We can apply this result to show that any f :: ∀a. a -> a must be the identity function: picking a⃯ = const x, we get const x (f x) ≡ f (const x x), i.e. x ≡ f x, as required.

NOTE. We are doing fast and loose reasoning in this tutorial and will completely ignore any totality issues. See Automatically Generating Counterexamples to Naive Free Theorems, or the associated web interface, for some insights about what wrong conclusions we can draw by ignoring totality.

Example: ∀a. a -> a -> a

Intuitively, there are only two things a function f :: ∀a. a -> a -> a can do: it can either return its first argument, or it can return its second argument. What does parametricity tell us? Let’s see:

     f ℛ(a. a -> a -> a) f
iff  forall A, A', a :: AA'.
       f@A ℛ(a -> a -> a) f@A'
-- applying the rule for functions twice
iff  forall A, A', a :: AA', x :: A, x' :: A', y :: A, y' :: A'.
       if x ℛ(a) x', y ℛ(a) y' then f x y ℛ(a) f x' y'

Let’s again specialize the last line to pick a function a⃯ :: A -> A' for the relation a:

     forall x :: A, x' :: A', y :: A, y' :: A'.
       if x ℛ(a⃯) x', y ℛ(a⃯) y' then f x y ℛ(a⃯) f x' y'
-- a⃯ is a function
iff  forall x :: A, y :: A.
       if a⃯ x ≡ x' and a⃯ y ≡ y' then a⃯ (f x y) ≡ f x' y'
-- simplify
iff  a⃯ (f x y) = f (a⃯ x) (a⃯ y)

So parametricity allows us to “push in” or “distribute” a⃯ over f. The fact that f must either return its first or its second argument follows from parametricity, but not in a completely obvious way; see the reddit thread How to use free theorems.

 Example: ∀ab. a -> b

Other than undefined (which we are ignoring), there can be no function f :: ∀ab. a -> b. Let’s suppose that one did exist; what does parametricity tell us?

     f ℛ(ab. a -> b) f
-- applying the rule for universal quantification, twice
iff  forall A, A', B, B', a :: AA', b :: BB'.
       f@A,B ℛ(a -> b) f@A',B'
-- applying the rule for functions
iff  forall A, A', B, B', a :: AA', b :: BB', x :: A, x' :: A'.
       if x ℛ(a) x' then f x ℛ(b) f x'

Picking two functions a⃯ :: A -> A' and b⃯ :: B -> B' for a and b, we get

b⃯ . f = f . a⃯

It’s not too difficult to derive contradiction from this (remember that you can pick any two functions a⃯ and b⃯ between any types of your choosing). Hence, such a function cannot exist.

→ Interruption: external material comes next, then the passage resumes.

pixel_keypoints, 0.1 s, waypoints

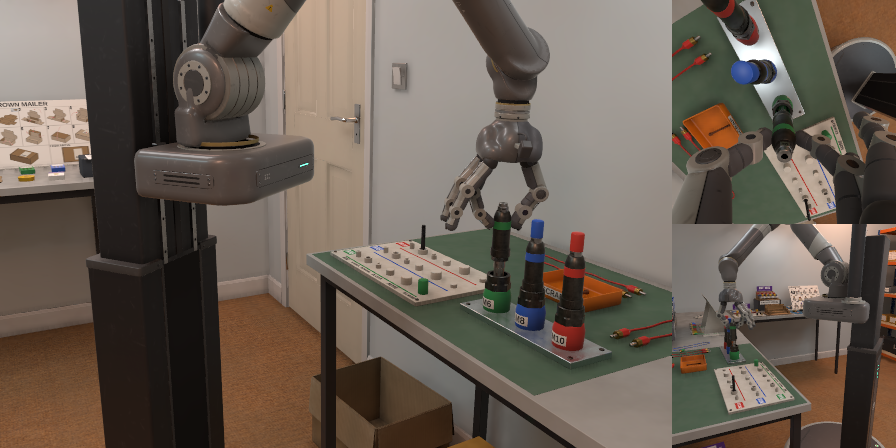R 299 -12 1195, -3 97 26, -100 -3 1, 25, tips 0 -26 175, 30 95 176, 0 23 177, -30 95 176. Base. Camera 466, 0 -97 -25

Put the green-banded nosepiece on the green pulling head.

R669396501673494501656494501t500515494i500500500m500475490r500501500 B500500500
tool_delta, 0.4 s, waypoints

Example: ∀ab. (a -> b) -> a -> b

The only thing a function of this type can do is apply the supplied function to the supplied argument (alternatively, if you prefer, this must be the identity function). Let’s spell this example out in a bit of detail because it is our first example of a higher order function.

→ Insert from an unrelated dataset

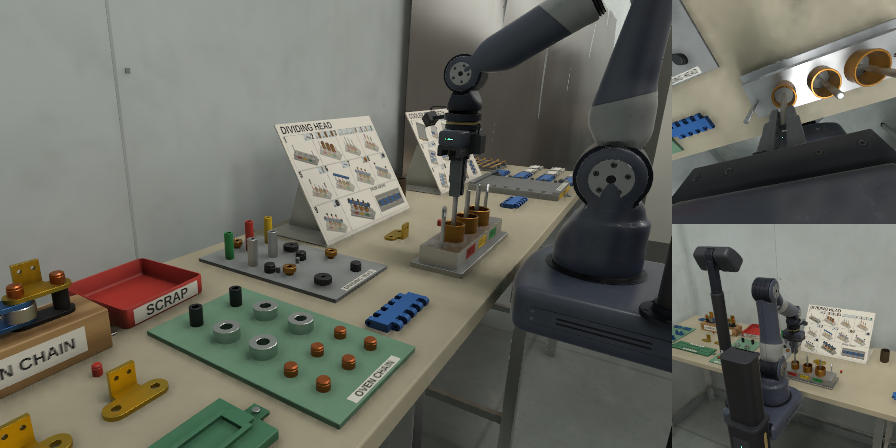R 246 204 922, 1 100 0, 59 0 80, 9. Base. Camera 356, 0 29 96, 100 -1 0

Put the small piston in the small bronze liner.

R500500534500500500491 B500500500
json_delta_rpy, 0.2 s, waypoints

     f ℛ(ab. (a -> b) -> a -> b) f
-- apply rule for polymorphism, twice
iff  forall A, A', B, B', a :: AA', b :: BB'.
       f@A,B ℛ((a -> b) -> a -> b) f@A',B'
-- apply rule for functions, twice
iff  forall A, A', B, B', a :: AA', b :: BB'.
     forall g :: A -> B, g' :: A' -> B', x :: A, x' :: A'.
       if g ℛ(a -> b) g' and x ℛ(a) x' then f g x ℛ(b) f g' x'

Let’s expand what that premise g ℛ(a -> b) g' means:

     g ℛ(a -> b) g'
iff  forall y :: A, y' :: A'.
       if y ℛ(a) y' then g y ℛ(b) g' y'

For the special case that we pick functions a⃯ :: A -> A' and b⃯ :: B -> B' for a and b, that premise collapses to

     forall y :: A, y' :: A'.
       if y ℛ(a⃯) y' then g y ℛ(b⃯) g' y'
-- a⃯ and b⃯ are functions
iff  forall y :: A, y' :: A'.
       if a⃯ y ≡ y' then b⃯ (g y) ≡ g' y'
-- simplify
iff  forall y :: A.
       b⃯ (g y) ≡ g' (a⃯ y)
-- simplify (extensionality)
iff  b⃯ . g ≡ g' . a⃯

So that the free theorem for f :: ∀ab. (a -> b) -> a -> b becomes

if b⃯ . g ≡ g' . a⃯ then b⃯ . f g ≡ f g' . a⃯

Picking b⃯ = const g, g' = g, and a⃯ = id (verify that the premise holds) we get that indeed g ≡ f g, as expected.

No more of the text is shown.